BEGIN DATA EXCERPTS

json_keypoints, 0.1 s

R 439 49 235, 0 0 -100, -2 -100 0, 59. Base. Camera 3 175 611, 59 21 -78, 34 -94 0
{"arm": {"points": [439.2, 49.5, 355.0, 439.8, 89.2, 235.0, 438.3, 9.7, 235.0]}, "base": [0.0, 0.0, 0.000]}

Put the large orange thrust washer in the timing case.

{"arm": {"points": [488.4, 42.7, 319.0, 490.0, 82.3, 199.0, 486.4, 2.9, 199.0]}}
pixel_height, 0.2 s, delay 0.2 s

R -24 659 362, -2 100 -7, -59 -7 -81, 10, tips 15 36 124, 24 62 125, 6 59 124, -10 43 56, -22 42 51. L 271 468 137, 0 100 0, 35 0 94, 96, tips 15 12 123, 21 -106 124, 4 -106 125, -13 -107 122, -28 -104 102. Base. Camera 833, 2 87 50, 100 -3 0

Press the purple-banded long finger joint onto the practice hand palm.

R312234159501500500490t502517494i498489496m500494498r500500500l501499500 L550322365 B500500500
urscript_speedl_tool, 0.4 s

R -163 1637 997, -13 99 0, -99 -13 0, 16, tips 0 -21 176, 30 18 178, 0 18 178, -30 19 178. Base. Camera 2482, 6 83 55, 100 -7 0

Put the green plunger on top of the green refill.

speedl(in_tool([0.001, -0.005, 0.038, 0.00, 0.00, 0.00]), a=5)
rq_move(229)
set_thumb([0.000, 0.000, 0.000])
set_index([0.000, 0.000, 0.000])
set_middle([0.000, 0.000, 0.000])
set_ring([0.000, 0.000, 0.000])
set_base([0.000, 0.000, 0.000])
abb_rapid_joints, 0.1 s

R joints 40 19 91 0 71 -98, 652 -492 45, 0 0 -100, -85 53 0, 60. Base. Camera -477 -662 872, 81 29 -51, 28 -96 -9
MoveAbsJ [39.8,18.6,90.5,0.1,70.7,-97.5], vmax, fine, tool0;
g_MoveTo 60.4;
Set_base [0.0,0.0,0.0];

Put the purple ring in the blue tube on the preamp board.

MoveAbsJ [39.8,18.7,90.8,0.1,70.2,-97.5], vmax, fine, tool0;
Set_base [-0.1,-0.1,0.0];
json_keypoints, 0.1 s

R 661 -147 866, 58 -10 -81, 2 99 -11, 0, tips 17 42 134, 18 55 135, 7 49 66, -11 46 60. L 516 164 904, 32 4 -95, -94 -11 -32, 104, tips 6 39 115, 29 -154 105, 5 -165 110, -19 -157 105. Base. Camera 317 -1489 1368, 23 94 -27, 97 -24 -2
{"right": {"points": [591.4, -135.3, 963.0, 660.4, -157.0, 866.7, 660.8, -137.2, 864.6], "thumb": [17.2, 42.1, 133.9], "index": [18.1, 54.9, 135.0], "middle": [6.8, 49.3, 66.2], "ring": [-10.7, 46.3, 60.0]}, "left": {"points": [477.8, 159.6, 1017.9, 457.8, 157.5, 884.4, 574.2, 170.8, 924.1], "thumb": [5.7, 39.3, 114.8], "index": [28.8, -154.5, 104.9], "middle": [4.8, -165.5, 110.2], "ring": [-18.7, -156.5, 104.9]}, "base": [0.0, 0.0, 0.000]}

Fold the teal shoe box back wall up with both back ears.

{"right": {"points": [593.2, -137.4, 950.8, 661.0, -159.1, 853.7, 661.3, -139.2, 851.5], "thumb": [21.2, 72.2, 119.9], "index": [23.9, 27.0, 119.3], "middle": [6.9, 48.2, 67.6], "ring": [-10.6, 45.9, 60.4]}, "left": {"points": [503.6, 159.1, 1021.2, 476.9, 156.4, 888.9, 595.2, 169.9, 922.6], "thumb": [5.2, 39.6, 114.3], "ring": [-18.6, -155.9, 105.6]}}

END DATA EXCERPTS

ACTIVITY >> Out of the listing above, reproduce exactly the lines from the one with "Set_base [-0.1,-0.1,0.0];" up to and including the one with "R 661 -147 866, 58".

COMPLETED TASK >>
Set_base [-0.1,-0.1,0.0];
json_keypoints, 0.1 s

R 661 -147 866, 58 -10 -81, 2 99 -11, 0, tips 17 42 134, 18 55 135, 7 49 66, -11 46 60. L 516 164 904, 32 4 -95, -94 -11 -32, 104, tips 6 39 115, 29 -154 105, 5 -165 110, -19 -157 105. Base. Camera 317 -1489 1368, 23 94 -27, 97 -24 -2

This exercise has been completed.